L’amélioration de la plus grande Mercedes Berline s’est faite sur fond de retour aux sources avec le fameux 6 cylindres en ligne désormais proposé. Quelques changements légers sont aussi intervenus sur la face avant de la Classe S mais aussi dans le cockpit du vaisseau.

Les premiers changements constatés

Produite à 4 millions d’exemplaires depuis 1972, la classe S dans sa nouvelle version inaugure une esthétique légèrement retouchée notamment par l’apparition d’une calandre à trois lames. Cette petite dotation est quasiment l’élément le plus visible extérieurement.

Certes, la partie basse du bouclier prend aussi un petit lifting mais c’est tout. A l’intérieur, on ne peut s’empêcher de refaire connaissance avec le spectaculaire tableau de bord à deux écrans haute résolution. Ces deux écrans devenus aussi la marque de Mercedes sont protégés par un verre commun à peine visible. L’ambiance dans l’habitacle reste toujours soignée même si un nouveau volant à trois branches est proposé changeant de facto l’image globale avec la génération précédente. Autre nouveauté, c’est le programme baptisé « Energizing » qui propose plusieurs ambiances de confort, associant correctement sièges massants et ventilés. Côté gadget, on pourrait facilement moduler l’intensité et le type d’éclairage ainsi que du parfum d’ambiance. La nouvelle Classe S est définitivement un Spa Roulant.

Mercedes ne doit tous ces points positifs de convivialité à l’intérieur de sa nouvelle classe S que grâce au confort royal de la suspension pneumatique, doublée du “Magic Body Control” déjà présent avant le restylage. Le système, via des caméras situées en haut du pare-brise et des multiples capteurs, anticipe les changements de revêtement et adapte la suspension aux irrégularités.

La nouveauté, c’est que le châssis se penche désormais dans les virages, un peu comme sur le coupé Classe S pour atténuer le ressenti de la courbe. Tous les veinards passagers qui ont pu prendre place à bord durant notre trajet l’ont très bien apprécié et ont été tous bluffés.

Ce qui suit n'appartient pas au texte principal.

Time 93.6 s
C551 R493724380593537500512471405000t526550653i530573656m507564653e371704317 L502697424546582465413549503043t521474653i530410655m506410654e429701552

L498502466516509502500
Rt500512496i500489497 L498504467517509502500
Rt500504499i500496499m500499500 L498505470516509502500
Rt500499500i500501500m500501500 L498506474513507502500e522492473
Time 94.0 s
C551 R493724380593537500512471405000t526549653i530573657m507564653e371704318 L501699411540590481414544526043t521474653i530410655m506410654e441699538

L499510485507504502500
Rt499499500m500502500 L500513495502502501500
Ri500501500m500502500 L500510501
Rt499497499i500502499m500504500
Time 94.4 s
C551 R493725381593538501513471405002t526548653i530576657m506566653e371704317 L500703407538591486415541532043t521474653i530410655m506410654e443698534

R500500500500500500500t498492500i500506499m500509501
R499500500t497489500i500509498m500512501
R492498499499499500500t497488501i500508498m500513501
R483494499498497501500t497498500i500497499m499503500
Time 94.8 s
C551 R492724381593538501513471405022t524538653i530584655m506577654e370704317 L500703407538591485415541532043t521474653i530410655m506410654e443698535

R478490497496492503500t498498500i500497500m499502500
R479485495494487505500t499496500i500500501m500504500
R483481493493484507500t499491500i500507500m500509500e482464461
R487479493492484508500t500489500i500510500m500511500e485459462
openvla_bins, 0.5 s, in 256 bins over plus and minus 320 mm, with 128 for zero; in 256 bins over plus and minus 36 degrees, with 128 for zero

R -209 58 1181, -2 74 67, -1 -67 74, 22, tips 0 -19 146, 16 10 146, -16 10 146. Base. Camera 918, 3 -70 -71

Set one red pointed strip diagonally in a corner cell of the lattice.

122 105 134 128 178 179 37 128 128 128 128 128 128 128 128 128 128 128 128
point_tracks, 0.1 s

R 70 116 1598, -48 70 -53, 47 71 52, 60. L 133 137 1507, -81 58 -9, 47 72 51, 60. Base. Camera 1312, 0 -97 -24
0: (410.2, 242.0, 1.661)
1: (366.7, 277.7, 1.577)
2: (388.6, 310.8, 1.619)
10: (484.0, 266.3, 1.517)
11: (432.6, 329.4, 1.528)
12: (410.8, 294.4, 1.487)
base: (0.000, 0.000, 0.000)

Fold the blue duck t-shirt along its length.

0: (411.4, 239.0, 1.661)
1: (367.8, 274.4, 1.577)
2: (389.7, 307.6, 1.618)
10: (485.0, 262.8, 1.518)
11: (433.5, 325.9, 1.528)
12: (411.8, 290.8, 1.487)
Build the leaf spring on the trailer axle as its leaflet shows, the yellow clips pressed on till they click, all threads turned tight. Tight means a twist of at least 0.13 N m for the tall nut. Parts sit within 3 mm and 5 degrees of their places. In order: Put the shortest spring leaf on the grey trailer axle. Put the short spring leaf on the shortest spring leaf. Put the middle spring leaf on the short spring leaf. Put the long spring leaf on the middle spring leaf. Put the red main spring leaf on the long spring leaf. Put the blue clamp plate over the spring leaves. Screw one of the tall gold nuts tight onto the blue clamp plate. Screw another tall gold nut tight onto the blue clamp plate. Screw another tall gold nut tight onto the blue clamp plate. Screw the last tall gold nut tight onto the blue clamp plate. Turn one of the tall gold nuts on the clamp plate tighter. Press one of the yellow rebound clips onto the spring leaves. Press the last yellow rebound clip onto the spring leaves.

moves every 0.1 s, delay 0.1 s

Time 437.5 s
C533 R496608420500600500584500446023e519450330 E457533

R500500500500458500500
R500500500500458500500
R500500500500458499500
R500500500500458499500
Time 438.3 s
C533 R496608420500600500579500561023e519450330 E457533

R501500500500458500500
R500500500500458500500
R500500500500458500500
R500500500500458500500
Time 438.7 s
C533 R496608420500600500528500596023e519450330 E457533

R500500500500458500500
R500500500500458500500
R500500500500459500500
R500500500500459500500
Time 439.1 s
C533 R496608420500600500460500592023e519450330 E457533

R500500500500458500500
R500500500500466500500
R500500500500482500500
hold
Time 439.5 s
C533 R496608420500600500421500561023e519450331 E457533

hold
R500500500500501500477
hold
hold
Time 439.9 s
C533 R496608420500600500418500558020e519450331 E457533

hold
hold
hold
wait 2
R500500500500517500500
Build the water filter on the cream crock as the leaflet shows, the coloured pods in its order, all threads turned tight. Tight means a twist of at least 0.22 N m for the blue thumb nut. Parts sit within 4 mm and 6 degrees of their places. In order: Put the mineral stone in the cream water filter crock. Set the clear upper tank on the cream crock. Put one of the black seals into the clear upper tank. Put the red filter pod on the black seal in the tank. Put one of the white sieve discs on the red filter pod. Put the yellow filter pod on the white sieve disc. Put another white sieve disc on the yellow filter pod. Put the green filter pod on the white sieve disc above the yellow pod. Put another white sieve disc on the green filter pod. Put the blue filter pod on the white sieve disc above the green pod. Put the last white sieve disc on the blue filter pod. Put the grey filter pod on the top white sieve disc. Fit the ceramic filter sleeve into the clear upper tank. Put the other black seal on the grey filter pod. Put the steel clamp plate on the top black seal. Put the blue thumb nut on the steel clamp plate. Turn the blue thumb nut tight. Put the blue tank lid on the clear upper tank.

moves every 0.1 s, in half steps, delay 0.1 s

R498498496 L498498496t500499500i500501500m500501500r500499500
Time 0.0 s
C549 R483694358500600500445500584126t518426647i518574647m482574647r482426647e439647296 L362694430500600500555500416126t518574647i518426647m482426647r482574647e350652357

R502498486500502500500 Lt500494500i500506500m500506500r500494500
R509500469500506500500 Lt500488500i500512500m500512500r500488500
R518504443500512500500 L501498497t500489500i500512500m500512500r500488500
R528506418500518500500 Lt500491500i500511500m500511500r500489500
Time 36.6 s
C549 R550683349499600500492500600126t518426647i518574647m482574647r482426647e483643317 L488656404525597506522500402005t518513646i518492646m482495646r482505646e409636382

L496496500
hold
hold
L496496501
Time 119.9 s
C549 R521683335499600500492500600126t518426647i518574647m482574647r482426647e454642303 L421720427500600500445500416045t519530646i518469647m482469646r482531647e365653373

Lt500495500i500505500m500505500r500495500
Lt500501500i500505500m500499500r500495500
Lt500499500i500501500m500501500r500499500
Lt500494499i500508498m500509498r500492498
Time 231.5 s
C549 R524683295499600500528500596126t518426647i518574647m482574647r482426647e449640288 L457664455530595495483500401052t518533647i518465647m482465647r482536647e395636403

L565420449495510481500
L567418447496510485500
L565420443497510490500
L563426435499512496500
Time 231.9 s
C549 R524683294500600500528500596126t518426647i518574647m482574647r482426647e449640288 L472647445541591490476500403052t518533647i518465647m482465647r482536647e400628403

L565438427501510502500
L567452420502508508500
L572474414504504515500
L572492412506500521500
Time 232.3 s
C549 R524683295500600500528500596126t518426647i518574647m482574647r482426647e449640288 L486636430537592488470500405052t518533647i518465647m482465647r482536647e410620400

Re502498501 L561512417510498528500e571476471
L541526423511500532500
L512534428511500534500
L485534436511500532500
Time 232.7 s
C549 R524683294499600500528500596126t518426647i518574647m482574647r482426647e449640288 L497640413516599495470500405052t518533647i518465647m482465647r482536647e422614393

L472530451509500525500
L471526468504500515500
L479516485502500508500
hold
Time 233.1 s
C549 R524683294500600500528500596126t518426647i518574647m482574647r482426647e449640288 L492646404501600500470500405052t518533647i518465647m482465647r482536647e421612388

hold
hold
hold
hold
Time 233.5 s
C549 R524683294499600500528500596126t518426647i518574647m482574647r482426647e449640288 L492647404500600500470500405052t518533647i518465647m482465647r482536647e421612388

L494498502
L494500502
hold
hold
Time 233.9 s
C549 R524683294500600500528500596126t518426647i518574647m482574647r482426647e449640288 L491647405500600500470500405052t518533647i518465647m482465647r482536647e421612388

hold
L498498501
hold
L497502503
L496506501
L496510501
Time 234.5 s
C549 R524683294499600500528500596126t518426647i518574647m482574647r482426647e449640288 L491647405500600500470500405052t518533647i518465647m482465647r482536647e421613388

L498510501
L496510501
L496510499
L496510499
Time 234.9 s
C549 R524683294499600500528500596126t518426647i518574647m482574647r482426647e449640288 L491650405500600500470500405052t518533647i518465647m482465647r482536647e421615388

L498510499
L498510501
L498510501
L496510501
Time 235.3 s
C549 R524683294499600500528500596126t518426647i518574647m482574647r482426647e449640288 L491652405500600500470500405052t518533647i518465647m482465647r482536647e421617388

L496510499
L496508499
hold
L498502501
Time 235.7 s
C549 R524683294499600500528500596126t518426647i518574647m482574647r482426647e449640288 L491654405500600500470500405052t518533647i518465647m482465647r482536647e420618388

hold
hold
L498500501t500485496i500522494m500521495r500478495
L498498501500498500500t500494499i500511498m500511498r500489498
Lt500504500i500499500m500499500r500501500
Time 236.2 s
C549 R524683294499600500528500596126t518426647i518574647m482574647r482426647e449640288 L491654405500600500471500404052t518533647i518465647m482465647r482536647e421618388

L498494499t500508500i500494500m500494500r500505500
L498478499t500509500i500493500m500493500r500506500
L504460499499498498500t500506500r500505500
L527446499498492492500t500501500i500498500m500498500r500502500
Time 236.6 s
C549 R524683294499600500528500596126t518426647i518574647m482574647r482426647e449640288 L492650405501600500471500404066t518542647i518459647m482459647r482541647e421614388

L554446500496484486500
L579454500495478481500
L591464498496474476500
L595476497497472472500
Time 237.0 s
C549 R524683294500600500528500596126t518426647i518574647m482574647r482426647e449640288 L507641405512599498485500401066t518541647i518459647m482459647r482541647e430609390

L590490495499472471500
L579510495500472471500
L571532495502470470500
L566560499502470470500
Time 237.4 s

Le retour du 6 cylindres en ligne comme grande nouveauté

Doté d’une transmission intégrale de 9 rapports, le 2,9 litres Diesel d’une puissance de 340 ch , donne une capacité de reprise du moteur, (c’est à dire le couple) de 700Nm dès 1200 tours, exactement comme sur le 8 cylindres en V à essence de 4 litres de 469 ch. Inutile de rappeler les bienfaits du 6 cylindres en ligne que sont le manque de vibrations, la douceur et le silence incontestables du moteur. Mercedes a pris le risque du retour au passé et cela semble lui fonctionner, tant mieux ! Côté consommation, la firme de Stuttgart défend le 5,6L au 100 km difficilement constaté sur le terrain mais c’est quand même difficile de faire mieux si on est pas une Classe S AMG.

La voiture de plus en plus autonome à nos portes ! 

Même si la classe S a été la berline de luxe la plus vendue du monde entier en 2016, les ingénieurs du fabricant allemand n’ont pas froids aux yeux pour proposer une autre nouveauté en matière de conduite intelligente. En effet et à condition que le chauffeur reste attentif a l’environnement, il suffira d’actionner le clignotant et le changement de file se fait automatiquement. La nouvelle classe S de deux tonnes sait aussi ralentir seule à l’approche des ronds-points et des courbes, il sait se caler sur les limitations de vitesse en analysant les données GPS et retour des multiples caméras installés sur sa silhouette.  

En conclusion, la nouvelle classe S n’accorde toujours pas la moindre petite place à ses rivales Audi A8 et BMW série 7 et ceci depuis sa première génération même si ces dernières se raffinent sérieusement. Elle bénéficie d’une suprématie presque unique même si nous avons constaté tout de même que ses assistances sont complexes et pas toujours efficaces. Quant au tarif de base, il faudra débourser au minima 98.700€…C’est le prix à payer pour sa majesté!